The next section of the filtering dialog and the fourth step in the creation of a filter is the selection of what actions should be taken once a message has been selected. There is the possibility of creating up to five different responses, all independent of each other:
- none - specifies that no action is wanted.
- Make Status - assigns the selected status to messages. Select a status from the popup menu.
- Make Priority - assigns the selected priority to messages. Select a priority from the popup menu.
- Make Label - assigns the selected label to messages. Select a label from the popup menu.
- Make Subject - assigns the subject to messages. Enter a subject in the text field. The new subject is given in the message summary in the mailbox window, but the subject is not changed in the message itself.
- Play Sound - plays the selected sound when messages are received.
- Open - opens the mailbox and/or message when a message is received. If you set a previous action to filter messages into a mailbox, then that mailbox is opened.
- Print - prints one copy of each message.
- Notify User - notifies you “As normal” and/or “In report” when messages are received. The
“As normal” option notifies you based on the options have selected in the “Getting Attention Options”. The “In report” option notifies you by displaying a filter report that detail what filter actions have been taken.
- Notify Application - notifies the selected application when messages are received, and provide information from the message.
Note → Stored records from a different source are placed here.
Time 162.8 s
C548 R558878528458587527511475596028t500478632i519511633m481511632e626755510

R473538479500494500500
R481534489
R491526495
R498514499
Here you must specify the application to use and the part of the message to be included. Use the Browse button to select an application, or enter the command line yourself. See the Eudora Pro™ 3.0 manual for more details concerning the format of the command line.
- Forward To - Forwards messages to the e-mail address. Enter an e-mail address in the text
field. Forwarded messages are placed in the queue in the out mailbox, and sent the next time you send queued messages.
- Redirect To - redirects messages to the e-mail address. Enter an e-mail address in the text field. Redirected messages are placed in the queue in the out mailbox, and sent the next time you send queued messages.
- Reply With - replies to messages with the selected stationery file. Select a stationery file from the popup menu. Replies are placed in the queue in the out mailbox, and sent the next time you send queued messages.
- Server Options - assigns the selected server actions to messages. The Fetch option specifies that the entire message be transferred from the server the next time mail is checked, and the Delete option specifies that the message be deleted from the server the next time mail is checked. If you select both, the message will be transferred and deleted.
- Copy To - copies messages to the selected mailbox. Select a mailbox from the popup menu.
- Transfer To - transfers messages to the selected mailbox. Select a mailbox from the popup menu.
- Skip Rest - stops filtering for the message and the message is not matched to the rest of the filters in the list.
In Eudora Pro™ 3.0 when the filters are invoked (automatically or manually), each message is matched against each filter in order from top to bottom. If the message meets a filter’s criteria, the actions are done as specified until there are no more actions, and then the message is matched against the next filter. If at any point a “Skip rest” action is done, nothing else is done with that message, and the next message is filtered.
As have been shown fairly complex filtering rules coupled with different actions can be formulated. These may seem enough for any casual user and even a power user may be pleased. However we must remember that the filtering is still based upon lexical character matching of strings and as such has inherited a lot of limitations. Some of those limitations will be discussed in the following section.
Limits of e-mail applications
There are two major limits that stand out when looking at any e-mail application. The first has to do with the technical aspects and second with the human/cognitive aspects of filtering.
As we have seen filtering is nothing more than creating complex string matching rules, although the can be intricately combined with different logical clauses of how and where the matching should be or take place, it is still only lexical pattern matching. As such, to be
effective, there must be an exact match between the filter and the messages in order for them to be selected. This severely hampers lengthy filtering criteria due to the fact that they will become all too narrow in order to be effective. The recall of such filtering criteria would too low to be useful. On the other hand broad filtering criteria, consisting of only one word, most surely invites the problem of overload. There is not allowed any fuzzy matching where a threshold can be identified in order to state that what reaches this amount of overlap is relevant. There seems almost to be no problem formulating a filter and achieve a fair level of efficiency if the filtering was based only upon the rigidly structured fields of the header.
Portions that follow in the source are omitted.